Opened 10 years ago

Closed 6 years ago

#10509 closed enhancement (fixed)

Stack is not aligned

Reported by: pulkomandy Owned by: nobody
Priority: normal Milestone: Unscheduled
Component: System/Kernel Version: R1/Development
Keywords: Cc:
Blocked By: Blocking:
Platform: x86-64

Description

Our stack is aligned only on 8-byte. GCC sometimes generates code that assumes a 16-byte alignment, with instructions such as MOVDQA or MOVAPS. This leads to a "General Protection Fault" crash.

This can be worked around with -mtackrealign, but this makes the code slower. Instead, we should fix all places where our code doesn't guarantee stack alignment.

Attachments (5)

HaikuLauncher-43356-debug-06-02-2014-11-14-11.report (14.0 KB ) - added by pulkomandy 10 years ago.
Crash report.
HaikuLauncher-50315-debug-06-02-2014-12-20-21.report (30.1 KB ) - added by pulkomandy 10 years ago.
align-stack.diff (3.5 KB ) - added by bonefish 10 years ago.
Implementation suggestion (untested)
10509_x86_64.patch (3.7 KB ) - added by korli 10 years ago.
x86_64 patch
0002-x86_64-Glue-code-Keep-stack-16-byte-aligned.patch (1.3 KB ) - added by simonsouth 8 years ago.
Glue code should not be un-aligning stack

Download all attachments as: .zip

Change History (36)

by pulkomandy, 10 years ago

Crash report.

comment:1 by korli, 10 years ago

This crash report involves a debugger call. Not a crash?

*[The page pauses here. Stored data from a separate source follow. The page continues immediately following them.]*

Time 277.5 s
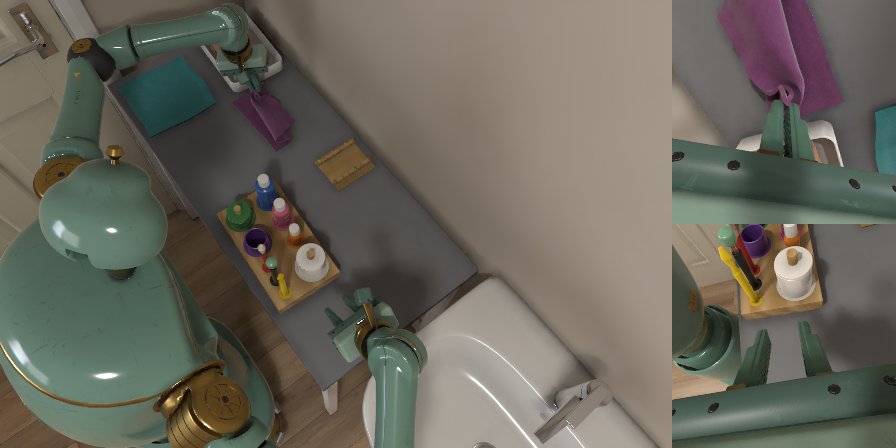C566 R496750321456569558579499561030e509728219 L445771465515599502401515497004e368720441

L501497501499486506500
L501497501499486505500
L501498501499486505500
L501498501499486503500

comment:2 by korli, 10 years ago

Component: System/KernelSystem
Owner: changed from axeld to nobody

comment:3 by bonefish, 10 years ago

Component: SystemSystem/Kernel
Owner: changed from nobody to axeld

The initial stack for a new thread is set up in the architecture specific kernel function arch_thread_enter_userspace() (x86, x86-64). All that has to be done is align the value of stackTop to 16 and offset it as necessary (note, the stack grows downward, so the address must only be decreased).

I considered doing that already, but it hadn't been clear to me what that offset should be. According to the crash report the movaps instruction tries to access 0xffffff48(%ebp), which, I suppose, means that for x86 ebp (the stack frame pointer) should be offset by 8, which means that for the initial stack pointer (esp) esp % 16 == 12 should hold (due to ebp = esp - 4). The main() prologue gcc generates seems to agree:

    1ad5:       8d 4c 24 04             lea    0x4(%esp),%ecx
    1ad9:       83 e4 f0                and    $0xfffffff0,%esp
    1adc:       ff 71 fc                pushl  -0x4(%ecx)
    1adf:       55                      push   %ebp
    1ae0:       89 e5                   mov    %esp,%ebp

I think the best way to implement that is by having arch_randomize_stack_pointer() enforce that property and change all callers (namely arch_thread_enter_userspace() and get_signal_stack()) to supply an address that has already been adjusted to make the needed room on the stack.

comment:4 by kallisti5, 10 years ago

Milestone: UnscheduledR1/alpha5

comment:5 by pulkomandy, 10 years ago

Sorry, I'm not too familiar with this code. Modifying arch_randomize_stack_pointer is ok. However, in arch_thread_enter_userspace, the stackTop is decremented by12 already, as the "args" are pushed on the stack. Wouldn't that break the alignment?

In the current code, it means we get stackTop % 16 == 4, and modifying arch_randomize_stack_pointer to substract 4 from the aligned value would lead to stackTop % 16 == 0 after the push. Still not what we want. If I change arch_randomize_stack_pointer so the alignment gets correct after the push, then get_signal_stack, which doesn't appear to push anything, would be misaligned.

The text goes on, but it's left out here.